A consensus cell type atlas from multiple connectomes reveals principles of circuit stereotypy and variation.

The fruit fly Drosophila melanogaster combines surprisingly sophisticated behaviour with a highly tractable nervous system. A large part of the fly's success as a model organism in modern neuroscience stems from the concentration of collaboratively generated molecular genetic and digital resources. As presented in our FlyWire companion paper 1 , this now includes the first full brain connectome of an adult animal. Here we report the systematic and hierarchical annotation of this ∼130,000-neuron connectome including neuronal classes, cell types and developmental units (hemilineages). This enables any researcher to navigate this huge dataset and find systems and neurons of interest, linked to the literature through the Virtual Fly Brain database 2 . Crucially, this resource includes 4,179 cell types of which 3,166 consensus cell types are robustly defined by comparison with a second dataset, the "hemibrain" connectome 3 . Comparative analysis showed that cell type counts and strong connections were largely stable, but connection weights were surprisingly variable within and across animals. Further analysis defined simple heuristics for connectome interpretation: connections stronger than 10 unitary synapses or providing >1% of the input to a target cell are highly conserved.
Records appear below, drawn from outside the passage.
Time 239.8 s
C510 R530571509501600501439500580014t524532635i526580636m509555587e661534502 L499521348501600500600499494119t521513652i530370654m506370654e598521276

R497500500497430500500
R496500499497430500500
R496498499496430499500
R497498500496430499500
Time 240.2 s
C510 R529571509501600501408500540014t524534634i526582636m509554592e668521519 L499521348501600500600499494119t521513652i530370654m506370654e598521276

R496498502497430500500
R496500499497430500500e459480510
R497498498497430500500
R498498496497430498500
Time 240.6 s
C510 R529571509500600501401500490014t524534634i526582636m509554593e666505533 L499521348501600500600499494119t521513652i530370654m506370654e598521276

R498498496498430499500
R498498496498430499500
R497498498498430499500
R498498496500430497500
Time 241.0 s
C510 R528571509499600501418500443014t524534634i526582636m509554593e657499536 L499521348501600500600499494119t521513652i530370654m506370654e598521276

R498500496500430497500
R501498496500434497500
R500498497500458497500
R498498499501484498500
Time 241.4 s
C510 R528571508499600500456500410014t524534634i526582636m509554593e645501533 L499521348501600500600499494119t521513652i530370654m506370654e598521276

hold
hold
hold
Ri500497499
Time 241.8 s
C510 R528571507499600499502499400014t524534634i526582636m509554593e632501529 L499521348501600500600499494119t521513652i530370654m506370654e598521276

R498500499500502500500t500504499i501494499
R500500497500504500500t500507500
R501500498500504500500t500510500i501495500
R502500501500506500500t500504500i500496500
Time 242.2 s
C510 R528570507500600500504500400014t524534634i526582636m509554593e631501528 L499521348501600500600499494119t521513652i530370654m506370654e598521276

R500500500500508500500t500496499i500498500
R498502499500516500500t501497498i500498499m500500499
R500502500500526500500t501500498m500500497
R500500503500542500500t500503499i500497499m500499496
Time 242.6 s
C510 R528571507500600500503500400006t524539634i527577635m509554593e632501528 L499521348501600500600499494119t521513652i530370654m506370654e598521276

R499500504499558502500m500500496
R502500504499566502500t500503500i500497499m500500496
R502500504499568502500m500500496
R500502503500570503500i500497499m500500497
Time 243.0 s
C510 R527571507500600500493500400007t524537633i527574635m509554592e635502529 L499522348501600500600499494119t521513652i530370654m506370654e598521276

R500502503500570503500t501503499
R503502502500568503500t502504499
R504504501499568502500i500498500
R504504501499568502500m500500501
Some cell types showed increased variability across connectomes: the most common cell type in the mushroom body, required for learning and memory, is almost twice as numerous in FlyWire than in the hemibrain. We find evidence for functional homeostasis through adjustments of the absolute amount of excitatory input while maintaining the excitation-inhibition ratio. Finally, and surprisingly, about one third of the cell types recorded in the hemibrain connectome could not be robustly identified in the FlyWire connectome, cautioning against defining cell types based on single connectomes. We propose that a cell type should be robust to inter-individual variation, and therefore defined as a group of cells that are more similar to cells in a different brain than to any other cell in the same brain. We show that this new definition can be consistently applied to whole connectome datasets. Our work defines a consensus cell type atlas for the fly brain and provides both an intellectual framework and open source toolchain for brain-scale comparative connectomics.